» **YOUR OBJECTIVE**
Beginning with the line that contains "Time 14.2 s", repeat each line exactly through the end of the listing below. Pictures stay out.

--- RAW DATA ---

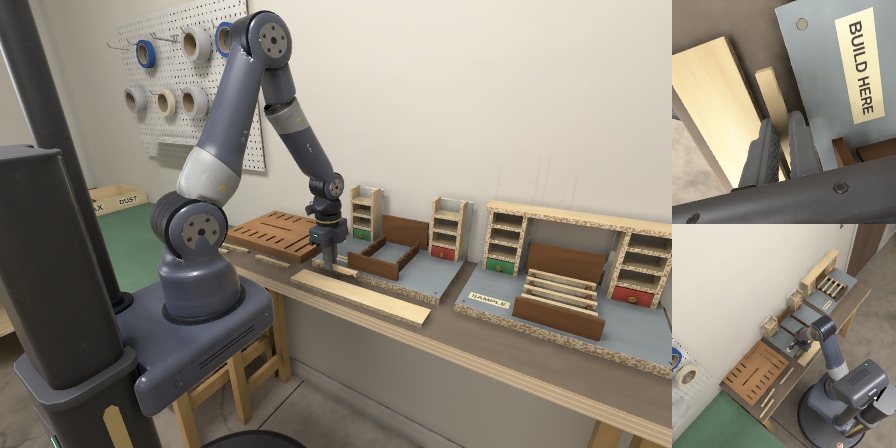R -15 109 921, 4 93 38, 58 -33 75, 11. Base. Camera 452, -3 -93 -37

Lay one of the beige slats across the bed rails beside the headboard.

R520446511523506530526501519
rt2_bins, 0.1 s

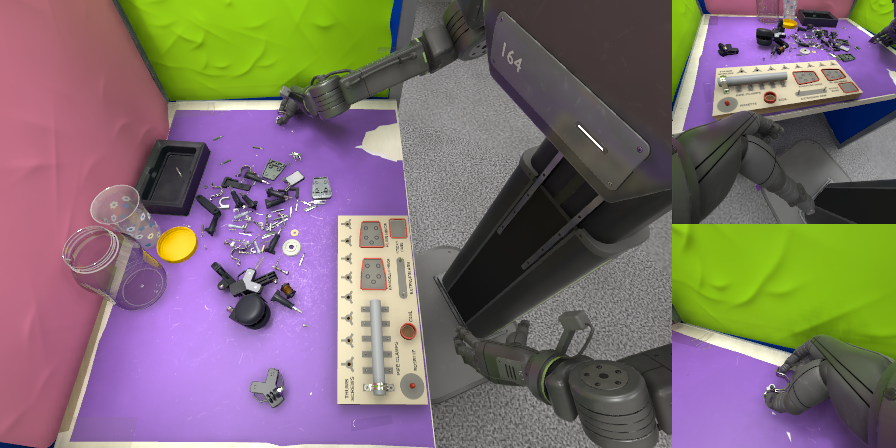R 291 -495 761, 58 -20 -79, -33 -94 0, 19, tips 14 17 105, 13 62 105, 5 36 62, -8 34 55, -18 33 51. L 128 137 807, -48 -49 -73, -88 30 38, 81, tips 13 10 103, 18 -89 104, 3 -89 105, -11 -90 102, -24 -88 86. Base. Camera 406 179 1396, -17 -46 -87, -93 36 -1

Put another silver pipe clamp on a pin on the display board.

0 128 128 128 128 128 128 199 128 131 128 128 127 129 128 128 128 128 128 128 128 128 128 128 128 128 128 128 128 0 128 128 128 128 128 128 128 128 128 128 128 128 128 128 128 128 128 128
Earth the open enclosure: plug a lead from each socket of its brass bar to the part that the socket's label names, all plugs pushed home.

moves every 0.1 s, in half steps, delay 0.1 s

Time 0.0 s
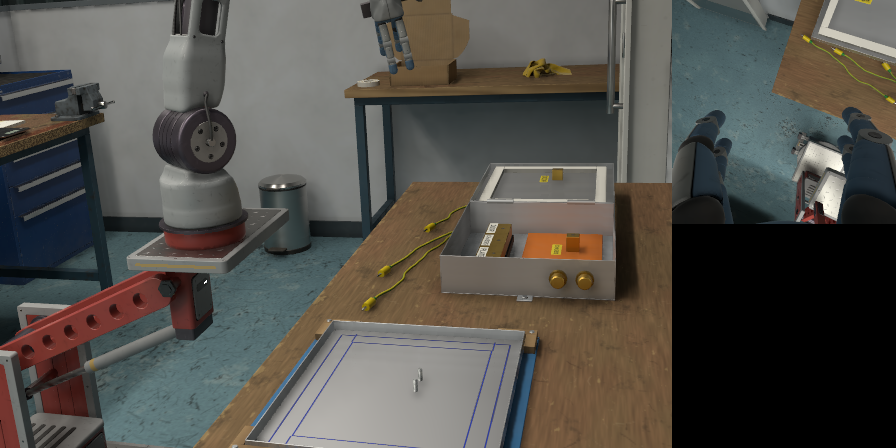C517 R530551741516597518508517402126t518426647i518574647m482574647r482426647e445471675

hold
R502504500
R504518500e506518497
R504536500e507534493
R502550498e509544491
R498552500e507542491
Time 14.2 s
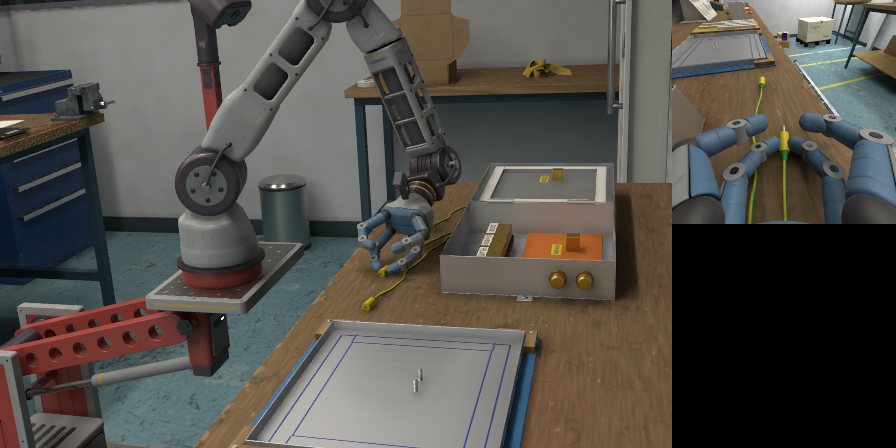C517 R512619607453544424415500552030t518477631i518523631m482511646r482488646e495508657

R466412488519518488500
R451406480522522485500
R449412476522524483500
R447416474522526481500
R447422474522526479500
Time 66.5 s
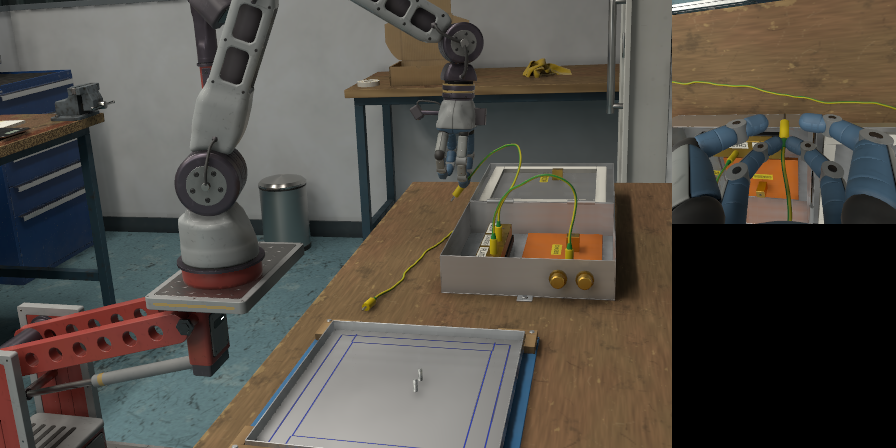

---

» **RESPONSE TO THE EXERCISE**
Time 14.2 s
C517 R512619607453544424415500552030t518477631i518523631m482511646r482488646e495508657

R466412488519518488500
R451406480522522485500
R449412476522524483500
R447416474522526481500
R447422474522526479500
Time 66.5 s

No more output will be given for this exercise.